I didn't drink the lemonade. (7/n)
Seats are NEVER properly spaced in a conference. If I don't get there early, I HAVE to either sit in the front or a row end, for which I promptly get glares for. I will absolutely not have my back or front brush someone walking by. I know the stereotype. I'm gross, lazy. (8/n)
The looks I got when I walked into a classroom or really anywhere. "Wow, she's huge." I don't think there was an undergrad class where I didn't see someone look me up and down. Was I overreacting because of my childhood bullying? Probably. Regardless, it always happened. (9/n)
I was NEVER asked to be in a solo picture for my department, despite the fact that I was 1/2 PoC in my class and 1/5 women. I got profiled my senior year by the college directly. This didn't stop the department from bragging about the one WoC from SoCal in the 2016 class. (10/n)

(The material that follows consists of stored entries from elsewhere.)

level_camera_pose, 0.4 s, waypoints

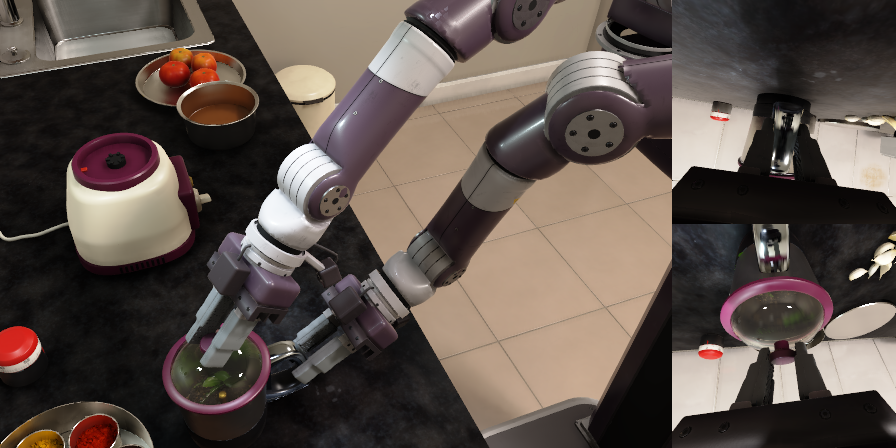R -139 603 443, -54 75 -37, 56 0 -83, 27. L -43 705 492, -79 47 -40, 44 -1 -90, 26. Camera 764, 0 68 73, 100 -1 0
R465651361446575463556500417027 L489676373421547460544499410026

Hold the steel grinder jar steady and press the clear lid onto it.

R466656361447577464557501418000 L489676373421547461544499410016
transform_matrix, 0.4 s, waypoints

I went to every event I could for the club. One time, there was a hike scheduled. I excitedly made my mom's famous macaroni salad. The day before, someone asks me: "you signed up for the event tomorrow. Are you sure you can come? It's a hike."

I didn't go to that event. (11/n)
While in another club, someone mentioned that the only time fat people run is for a double cheeseburger, then looked directly at me for the next five seconds. My heart dropped. I went up to the bathroom and cried in the stall. I slowly became less involved in that club. (12/n)
Someone who I considered a friend at the time told me she didn't know why I thought I didn't have to pack a suitcase for a weekend conference; after all, my clothes take up far more space than regular clothes. When I defensively said I packed more than her, she got angry. (13/n)
Even now, in grad school. I went on a hike with people and they said it was an easy hike even after I specifically asked. It was the rockiest hike of my life. When I mentioned this, they looked at me and said "you should have looked at the app" then left me behind. (14/n)
That's all I'm really comfortable sharing right now. What I can say is that I have amazing friends now. The first time I walked somewhere with a friend at UNR and he made sure to look at my pace and walk at it, I kinda wanted to cry. I'd never experienced that. (15/n)
It's lovely to walk with a group of friends and not be left behind. It's lovely to mention something about not wanting to eat unhealthily and have these friends be like "um, why does that matter?" I can't even imagine what I'd do if I had fieldwork, though. (16/n)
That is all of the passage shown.